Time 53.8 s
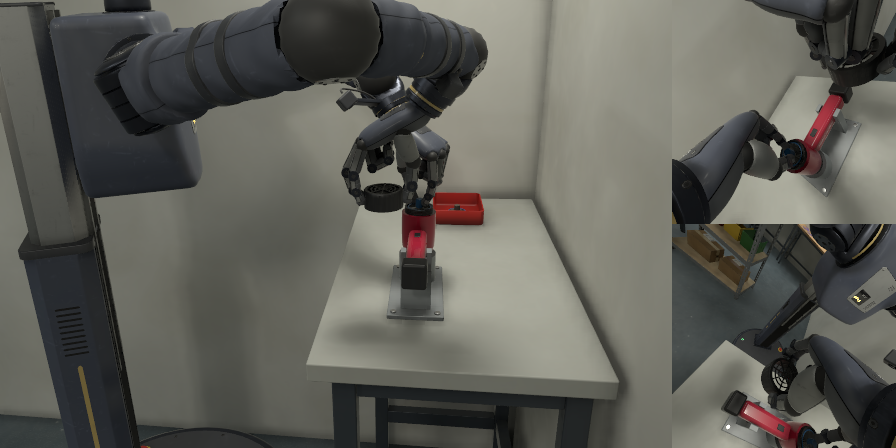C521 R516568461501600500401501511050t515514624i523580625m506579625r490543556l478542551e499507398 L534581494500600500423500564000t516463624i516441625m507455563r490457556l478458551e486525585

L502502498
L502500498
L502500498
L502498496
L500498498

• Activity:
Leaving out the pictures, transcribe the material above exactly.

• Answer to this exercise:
Time 53.8 s
C521 R516568461501600500401501511050t515514624i523580625m506579625r490543556l478542551e499507398 L534581494500600500423500564000t516463624i516441625m507455563r490457556l478458551e486525585

L502502498
L502500498
L502500498
L502498496
L500498498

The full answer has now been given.